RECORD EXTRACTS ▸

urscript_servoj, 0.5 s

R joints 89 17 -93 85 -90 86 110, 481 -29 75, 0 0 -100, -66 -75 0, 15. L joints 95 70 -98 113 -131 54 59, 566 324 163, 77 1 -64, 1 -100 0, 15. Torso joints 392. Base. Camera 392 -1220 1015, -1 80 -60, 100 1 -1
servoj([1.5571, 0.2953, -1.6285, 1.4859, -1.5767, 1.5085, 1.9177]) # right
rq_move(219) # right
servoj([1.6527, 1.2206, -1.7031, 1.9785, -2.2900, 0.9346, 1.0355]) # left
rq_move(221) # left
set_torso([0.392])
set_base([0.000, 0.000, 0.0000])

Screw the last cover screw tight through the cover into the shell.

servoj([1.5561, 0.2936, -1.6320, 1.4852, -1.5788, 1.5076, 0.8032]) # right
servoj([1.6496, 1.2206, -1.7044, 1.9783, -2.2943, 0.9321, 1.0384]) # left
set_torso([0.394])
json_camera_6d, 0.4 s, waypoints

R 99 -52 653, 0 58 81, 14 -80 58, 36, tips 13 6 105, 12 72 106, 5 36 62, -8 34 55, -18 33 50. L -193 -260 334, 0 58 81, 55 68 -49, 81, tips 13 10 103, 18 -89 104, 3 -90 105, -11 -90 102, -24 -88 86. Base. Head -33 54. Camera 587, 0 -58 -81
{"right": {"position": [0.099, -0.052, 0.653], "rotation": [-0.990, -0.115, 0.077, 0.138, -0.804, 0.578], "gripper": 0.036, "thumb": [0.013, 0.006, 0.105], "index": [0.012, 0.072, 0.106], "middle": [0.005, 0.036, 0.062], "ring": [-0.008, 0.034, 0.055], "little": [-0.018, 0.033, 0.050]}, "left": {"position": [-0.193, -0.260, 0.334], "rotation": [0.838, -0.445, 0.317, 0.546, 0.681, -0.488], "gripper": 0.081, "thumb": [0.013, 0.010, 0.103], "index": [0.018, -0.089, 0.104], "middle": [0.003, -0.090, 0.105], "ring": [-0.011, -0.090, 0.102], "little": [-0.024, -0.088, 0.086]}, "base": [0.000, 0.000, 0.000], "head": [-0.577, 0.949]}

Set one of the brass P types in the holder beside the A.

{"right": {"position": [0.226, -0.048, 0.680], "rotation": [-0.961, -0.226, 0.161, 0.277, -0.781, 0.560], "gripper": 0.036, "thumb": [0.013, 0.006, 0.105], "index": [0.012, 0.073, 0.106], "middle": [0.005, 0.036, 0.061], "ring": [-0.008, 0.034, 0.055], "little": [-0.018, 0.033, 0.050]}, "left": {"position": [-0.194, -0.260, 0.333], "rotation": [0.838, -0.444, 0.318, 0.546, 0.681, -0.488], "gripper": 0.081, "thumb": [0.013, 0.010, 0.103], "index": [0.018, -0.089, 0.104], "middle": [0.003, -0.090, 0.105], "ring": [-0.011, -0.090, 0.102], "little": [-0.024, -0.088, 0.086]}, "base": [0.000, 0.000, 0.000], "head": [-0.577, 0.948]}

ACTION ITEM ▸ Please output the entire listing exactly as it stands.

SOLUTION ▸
urscript_servoj, 0.5 s

R joints 89 17 -93 85 -90 86 110, 481 -29 75, 0 0 -100, -66 -75 0, 15. L joints 95 70 -98 113 -131 54 59, 566 324 163, 77 1 -64, 1 -100 0, 15. Torso joints 392. Base. Camera 392 -1220 1015, -1 80 -60, 100 1 -1
servoj([1.5571, 0.2953, -1.6285, 1.4859, -1.5767, 1.5085, 1.9177]) # right
rq_move(219) # right
servoj([1.6527, 1.2206, -1.7031, 1.9785, -2.2900, 0.9346, 1.0355]) # left
rq_move(221) # left
set_torso([0.392])
set_base([0.000, 0.000, 0.0000])

Screw the last cover screw tight through the cover into the shell.

servoj([1.5561, 0.2936, -1.6320, 1.4852, -1.5788, 1.5076, 0.8032]) # right
servoj([1.6496, 1.2206, -1.7044, 1.9783, -2.2943, 0.9321, 1.0384]) # left
set_torso([0.394])
json_camera_6d, 0.4 s, waypoints

R 99 -52 653, 0 58 81, 14 -80 58, 36, tips 13 6 105, 12 72 106, 5 36 62, -8 34 55, -18 33 50. L -193 -260 334, 0 58 81, 55 68 -49, 81, tips 13 10 103, 18 -89 104, 3 -90 105, -11 -90 102, -24 -88 86. Base. Head -33 54. Camera 587, 0 -58 -81
{"right": {"position": [0.099, -0.052, 0.653], "rotation": [-0.990, -0.115, 0.077, 0.138, -0.804, 0.578], "gripper": 0.036, "thumb": [0.013, 0.006, 0.105], "index": [0.012, 0.072, 0.106], "middle": [0.005, 0.036, 0.062], "ring": [-0.008, 0.034, 0.055], "little": [-0.018, 0.033, 0.050]}, "left": {"position": [-0.193, -0.260, 0.334], "rotation": [0.838, -0.445, 0.317, 0.546, 0.681, -0.488], "gripper": 0.081, "thumb": [0.013, 0.010, 0.103], "index": [0.018, -0.089, 0.104], "middle": [0.003, -0.090, 0.105], "ring": [-0.011, -0.090, 0.102], "little": [-0.024, -0.088, 0.086]}, "base": [0.000, 0.000, 0.000], "head": [-0.577, 0.949]}

Set one of the brass P types in the holder beside the A.

{"right": {"position": [0.226, -0.048, 0.680], "rotation": [-0.961, -0.226, 0.161, 0.277, -0.781, 0.560], "gripper": 0.036, "thumb": [0.013, 0.006, 0.105], "index": [0.012, 0.073, 0.106], "middle": [0.005, 0.036, 0.061], "ring": [-0.008, 0.034, 0.055], "little": [-0.018, 0.033, 0.050]}, "left": {"position": [-0.194, -0.260, 0.333], "rotation": [0.838, -0.444, 0.318, 0.546, 0.681, -0.488], "gripper": 0.081, "thumb": [0.013, 0.010, 0.103], "index": [0.018, -0.089, 0.104], "middle": [0.003, -0.090, 0.105], "ring": [-0.011, -0.090, 0.102], "little": [-0.024, -0.088, 0.086]}, "base": [0.000, 0.000, 0.000], "head": [-0.577, 0.948]}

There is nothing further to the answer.